Le résultat, arrondi à l'entier inférieur, donne un nombre de jours calendaires. Et un plafond s'impose : 150 jours dans le cas général (rupture conventionnelle, PDV autonome) ; 75 jours lorsque la rupture résulte d'un licenciement pour motif économique, donc dans le cadre d'un PSE ou d'une RCC homologuée comme telle.

Pour notre cadre, la part supra-légale est l'écart entre l'indemnité totale (280 000 €) et l'indemnité légale (48 750 €), soit 231 250 €. Division par 111,8 = 2 068 jours. Le plafond ramène ce différé à 75 jours si le PDV s'inscrit dans une RCC ou un PSE, à 150 jours sinon.

S'agissant de la durée d'indemnisation senior, le règlement général de l'Unédic prévoit, pour les allocataires âgés d'au moins 55 ans à la fin du contrat de travail, une durée maximale de 22,5 mois (685 jours) pour les 55-56 ans et 27 mois (822 jours) à partir de 57 ans. À 58 ans révolus à la date de fin de contrat, notre cadre relève donc des 27 mois. À cette durée s'ajoute, sous conditions, le maintien des droits jusqu'à la liquidation à taux plein (art. L. 5421-4 du Code du travail), qui peut faire le pont jusqu'à la retraite si l'écart de durée n'excède pas le besoin.

Cas pratique chiffré

Reprenons le dossier complet.

Profil : cadre, 58 ans révolus, 25 ans d'ancienneté, salaire brut mensuel 6 500 € (78 000 € annuels), convention collective de cadres. Indemnité totale PDV proposée : 280 000 € dans le cadre d'une RCC.

Décomposition de l'indemnité

ComposanteMontant
Indemnité légale (R. 1234-2 CT)48 750 €
Indemnité conventionnelle (estimation × 1,5)73 125 €
Supra-conventionnelle (négociée)158 125 €
Total brut280 000 €

Imposition à l'impôt sur le revenu

Plafond le plus favorable parmi les trois : 2 × rémunération brute annuelle N-1 = 156 000 €. Plafond absolu 6 PASS 2026 = 288 360 €, donc non limitant. Fraction imposable : 280 000 - 156 000 = 124 000 € (déclarables avec demande expresse du système du quotient, art. 163-0 A CGI).

Cotisations sociales et CSG-CRDS

ÉlémentAssietteTauxMontant
CSG-CRDS sur supra-légal231 250 €9,7 %22 431 €
Cotisations salariales (au-delà de 2 PASS)280 000 - 96 120 = 183 880 €≈ 22 %≈ 40 454 €
Total prélèvements sociaux salariés≈ 62 885 €

Sur la fraction imposable de 124 000 € (avec quotient et un foyer fiscal de référence raisonnable autour de la tranche à 30 %), l'IR atteindra autour de 30 000 à 35 000 €, à affiner selon la composition exacte du foyer et les autres revenus.

Net en poche, ordre de grandeur

280 000 - 62 885 (cotisations + CSG-CRDS) - 32 000 (IR estimé avec quotient) ≈ 185 000 € nets, contre les 280 000 € affichés dans l'accord.

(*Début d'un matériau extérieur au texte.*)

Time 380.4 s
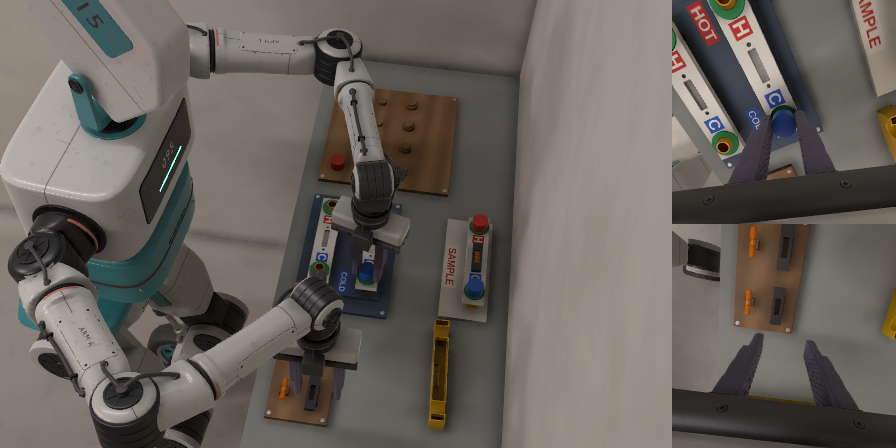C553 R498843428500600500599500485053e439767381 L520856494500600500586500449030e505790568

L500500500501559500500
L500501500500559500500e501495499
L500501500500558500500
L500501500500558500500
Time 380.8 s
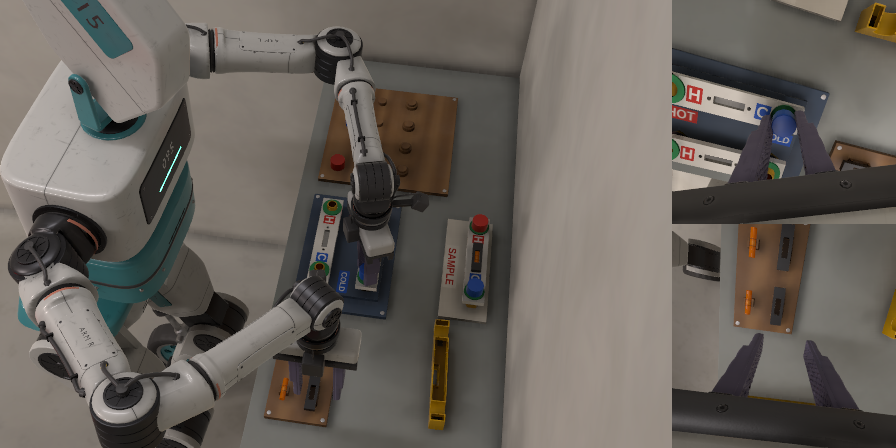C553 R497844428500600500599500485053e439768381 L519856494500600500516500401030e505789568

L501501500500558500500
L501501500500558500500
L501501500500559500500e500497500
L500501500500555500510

L'écart, 95 000 € environ, traduit le coût fiscal et social d'une indemnité positionnée bien au-dessus des deux PASS et largement au-dessus de deux ans de rémunération.

Différé ARE

Indemnité supra-légale = 280 000 - 48 750 = 231 250 €. 231 250 ÷ 111,8 = 2 068 jours, ramenés à 75 jours (PDV inscrit dans une RCC, plafond économique). À ajouter : 7 jours de délai d'attente + différé congés payés (variable). Premier euro d'ARE : entre 2,5 et 3,5 mois après la fin du contrat.

Durée d'indemnisation

55+ ans, filière senior : 822 jours d'ARE théorique, soit 27 mois. À 58 ans, le pont jusqu'à 60 ans 9 mois est techniquement bouclé. Si le taux plein n'est pas atteint à l'extinction des droits, le maintien jusqu'à la liquidation à taux plein peut prendre le relais sous conditions d'âge et d'affiliation.